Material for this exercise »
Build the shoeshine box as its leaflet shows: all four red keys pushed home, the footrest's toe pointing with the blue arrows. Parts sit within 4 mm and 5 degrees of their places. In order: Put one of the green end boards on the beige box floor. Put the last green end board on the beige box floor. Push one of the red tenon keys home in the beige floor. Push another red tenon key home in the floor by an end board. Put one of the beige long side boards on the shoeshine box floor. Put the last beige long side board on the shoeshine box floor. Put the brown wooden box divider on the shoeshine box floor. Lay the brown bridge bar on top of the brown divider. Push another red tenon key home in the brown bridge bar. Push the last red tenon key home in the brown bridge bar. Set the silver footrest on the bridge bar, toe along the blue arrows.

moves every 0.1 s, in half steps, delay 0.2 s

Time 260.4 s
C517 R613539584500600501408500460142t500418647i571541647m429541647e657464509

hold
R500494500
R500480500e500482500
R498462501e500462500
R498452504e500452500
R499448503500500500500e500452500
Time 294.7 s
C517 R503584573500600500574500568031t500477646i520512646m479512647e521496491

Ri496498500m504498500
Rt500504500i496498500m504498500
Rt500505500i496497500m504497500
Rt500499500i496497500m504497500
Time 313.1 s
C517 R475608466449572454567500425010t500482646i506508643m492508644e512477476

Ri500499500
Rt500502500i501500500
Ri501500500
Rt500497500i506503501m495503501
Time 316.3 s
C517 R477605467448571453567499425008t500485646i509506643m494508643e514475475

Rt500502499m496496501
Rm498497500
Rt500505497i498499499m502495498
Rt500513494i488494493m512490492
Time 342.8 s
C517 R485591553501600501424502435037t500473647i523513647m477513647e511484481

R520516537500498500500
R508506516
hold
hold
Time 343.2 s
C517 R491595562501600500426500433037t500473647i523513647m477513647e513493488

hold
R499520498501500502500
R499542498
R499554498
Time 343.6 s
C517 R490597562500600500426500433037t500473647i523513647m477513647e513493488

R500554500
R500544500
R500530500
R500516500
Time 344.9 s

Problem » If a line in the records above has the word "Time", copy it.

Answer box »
Time 260.4 s
Time 294.7 s
Time 313.1 s
Time 316.3 s
Time 342.8 s
Time 343.2 s
Time 343.6 s
Time 344.9 s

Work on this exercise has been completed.